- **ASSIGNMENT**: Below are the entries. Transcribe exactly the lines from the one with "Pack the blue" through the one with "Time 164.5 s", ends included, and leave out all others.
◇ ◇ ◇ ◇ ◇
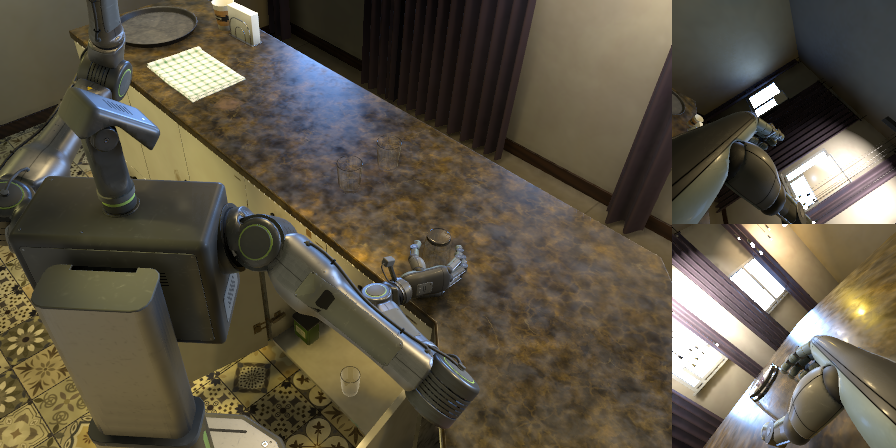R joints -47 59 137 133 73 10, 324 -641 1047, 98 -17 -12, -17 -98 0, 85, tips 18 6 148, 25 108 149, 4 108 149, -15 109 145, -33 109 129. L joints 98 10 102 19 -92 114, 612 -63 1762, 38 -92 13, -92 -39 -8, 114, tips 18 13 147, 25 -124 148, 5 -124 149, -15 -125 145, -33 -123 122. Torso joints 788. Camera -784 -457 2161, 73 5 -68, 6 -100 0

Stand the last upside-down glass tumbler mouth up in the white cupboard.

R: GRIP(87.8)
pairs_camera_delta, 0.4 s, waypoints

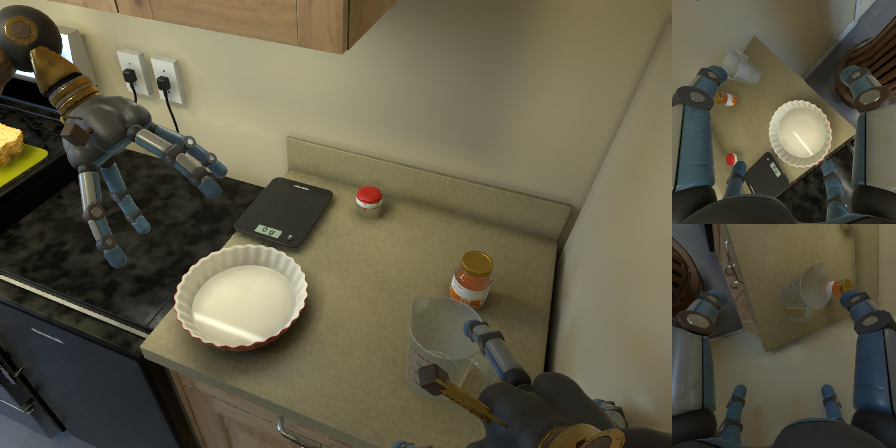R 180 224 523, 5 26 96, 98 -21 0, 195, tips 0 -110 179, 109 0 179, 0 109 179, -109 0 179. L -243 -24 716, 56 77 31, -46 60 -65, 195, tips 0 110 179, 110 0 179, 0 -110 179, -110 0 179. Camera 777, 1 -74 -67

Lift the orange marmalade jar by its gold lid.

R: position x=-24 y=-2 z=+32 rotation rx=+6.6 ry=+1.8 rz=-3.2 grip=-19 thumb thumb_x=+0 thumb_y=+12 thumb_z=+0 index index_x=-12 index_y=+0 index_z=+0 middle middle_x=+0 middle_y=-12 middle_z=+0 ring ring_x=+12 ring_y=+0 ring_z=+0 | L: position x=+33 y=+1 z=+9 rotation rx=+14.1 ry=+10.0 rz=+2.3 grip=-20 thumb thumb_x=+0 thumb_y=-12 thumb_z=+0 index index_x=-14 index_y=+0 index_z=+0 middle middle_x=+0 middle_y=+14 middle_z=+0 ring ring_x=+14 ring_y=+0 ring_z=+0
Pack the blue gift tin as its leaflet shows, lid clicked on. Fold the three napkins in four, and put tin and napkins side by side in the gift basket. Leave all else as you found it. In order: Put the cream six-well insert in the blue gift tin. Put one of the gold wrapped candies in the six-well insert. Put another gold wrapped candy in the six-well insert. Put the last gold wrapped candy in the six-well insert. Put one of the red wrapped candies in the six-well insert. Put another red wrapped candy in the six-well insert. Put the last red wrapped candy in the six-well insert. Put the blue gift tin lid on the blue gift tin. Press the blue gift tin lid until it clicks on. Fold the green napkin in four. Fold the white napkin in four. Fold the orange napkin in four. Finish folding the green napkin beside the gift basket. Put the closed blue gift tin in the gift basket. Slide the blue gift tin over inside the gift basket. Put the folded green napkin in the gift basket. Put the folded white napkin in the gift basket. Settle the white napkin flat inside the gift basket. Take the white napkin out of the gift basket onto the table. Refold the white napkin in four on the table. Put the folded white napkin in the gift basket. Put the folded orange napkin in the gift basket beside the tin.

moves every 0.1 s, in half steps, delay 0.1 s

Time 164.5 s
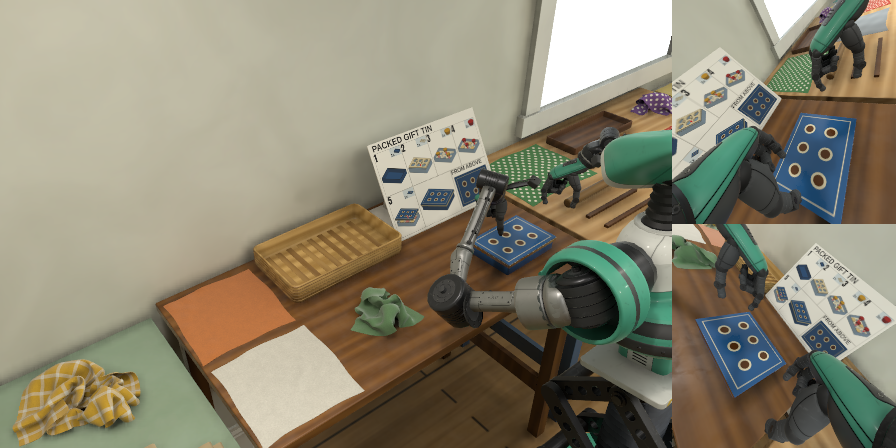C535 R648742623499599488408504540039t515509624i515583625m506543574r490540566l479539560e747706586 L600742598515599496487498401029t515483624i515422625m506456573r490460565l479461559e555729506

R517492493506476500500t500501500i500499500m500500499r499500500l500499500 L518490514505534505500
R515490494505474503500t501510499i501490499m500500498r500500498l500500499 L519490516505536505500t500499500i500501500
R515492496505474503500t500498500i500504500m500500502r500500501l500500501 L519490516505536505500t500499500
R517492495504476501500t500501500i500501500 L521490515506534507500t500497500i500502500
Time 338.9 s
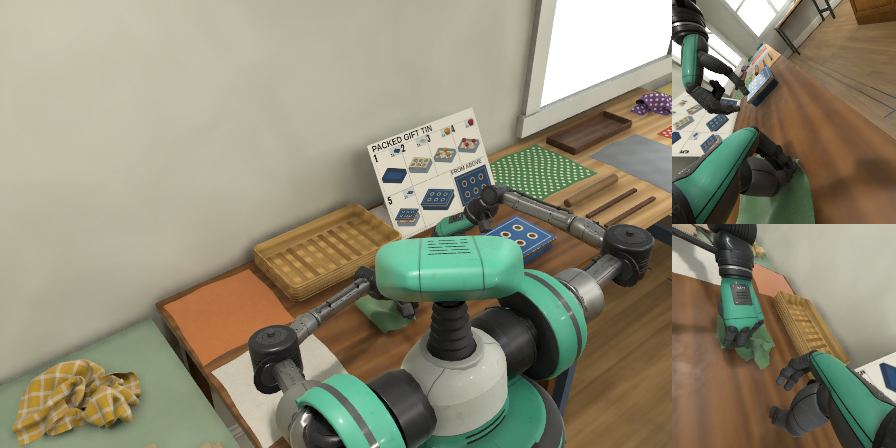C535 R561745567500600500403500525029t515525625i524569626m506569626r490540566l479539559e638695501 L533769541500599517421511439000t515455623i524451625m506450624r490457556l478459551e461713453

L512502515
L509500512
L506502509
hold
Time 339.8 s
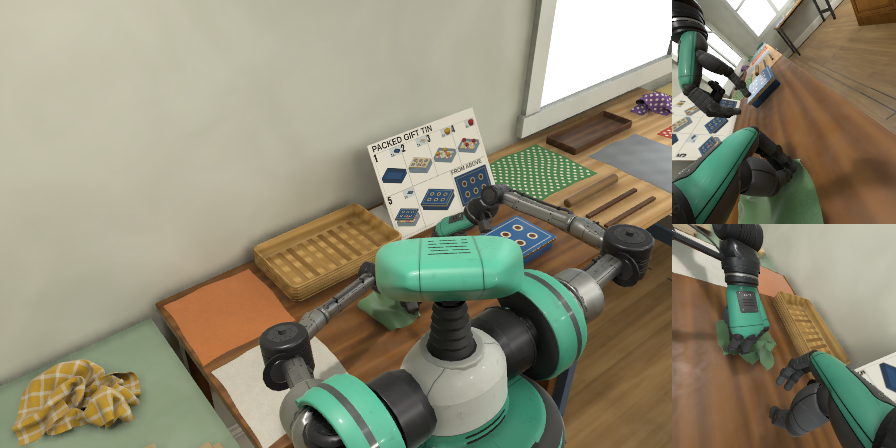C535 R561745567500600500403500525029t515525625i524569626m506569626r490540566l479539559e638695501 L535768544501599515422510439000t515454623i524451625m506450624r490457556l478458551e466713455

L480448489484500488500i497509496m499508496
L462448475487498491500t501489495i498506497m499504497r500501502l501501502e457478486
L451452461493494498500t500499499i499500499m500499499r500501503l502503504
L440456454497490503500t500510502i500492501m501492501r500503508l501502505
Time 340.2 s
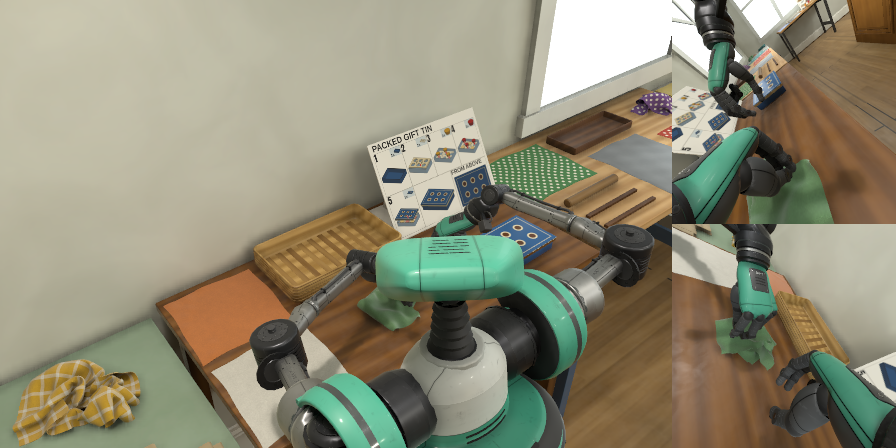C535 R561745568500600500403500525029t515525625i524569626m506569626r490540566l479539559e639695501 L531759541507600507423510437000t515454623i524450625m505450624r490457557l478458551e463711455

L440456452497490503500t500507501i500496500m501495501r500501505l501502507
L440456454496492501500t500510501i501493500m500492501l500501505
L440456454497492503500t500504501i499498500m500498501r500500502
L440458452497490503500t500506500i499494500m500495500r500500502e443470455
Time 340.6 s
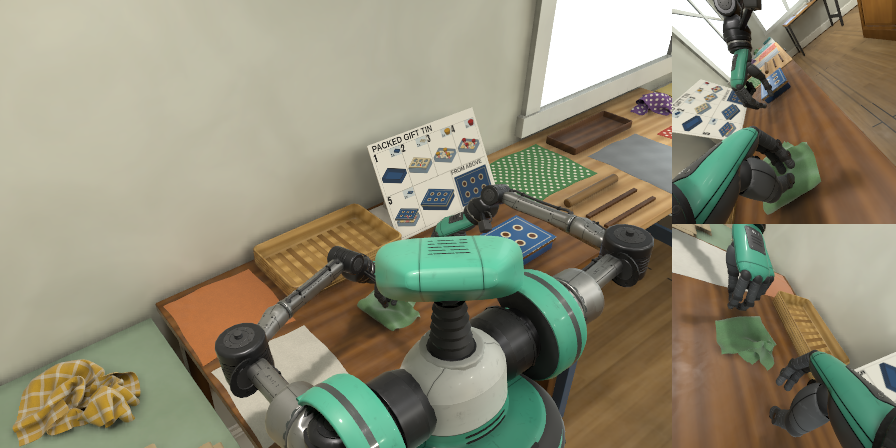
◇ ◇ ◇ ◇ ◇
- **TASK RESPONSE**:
Pack the blue gift tin as its leaflet shows, lid clicked on. Fold the three napkins in four, and put tin and napkins side by side in the gift basket. Leave all else as you found it. In order: Put the cream six-well insert in the blue gift tin. Put one of the gold wrapped candies in the six-well insert. Put another gold wrapped candy in the six-well insert. Put the last gold wrapped candy in the six-well insert. Put one of the red wrapped candies in the six-well insert. Put another red wrapped candy in the six-well insert. Put the last red wrapped candy in the six-well insert. Put the blue gift tin lid on the blue gift tin. Press the blue gift tin lid until it clicks on. Fold the green napkin in four. Fold the white napkin in four. Fold the orange napkin in four. Finish folding the green napkin beside the gift basket. Put the closed blue gift tin in the gift basket. Slide the blue gift tin over inside the gift basket. Put the folded green napkin in the gift basket. Put the folded white napkin in the gift basket. Settle the white napkin flat inside the gift basket. Take the white napkin out of the gift basket onto the table. Refold the white napkin in four on the table. Put the folded white napkin in the gift basket. Put the folded orange napkin in the gift basket beside the tin.

moves every 0.1 s, in half steps, delay 0.1 s

Time 164.5 s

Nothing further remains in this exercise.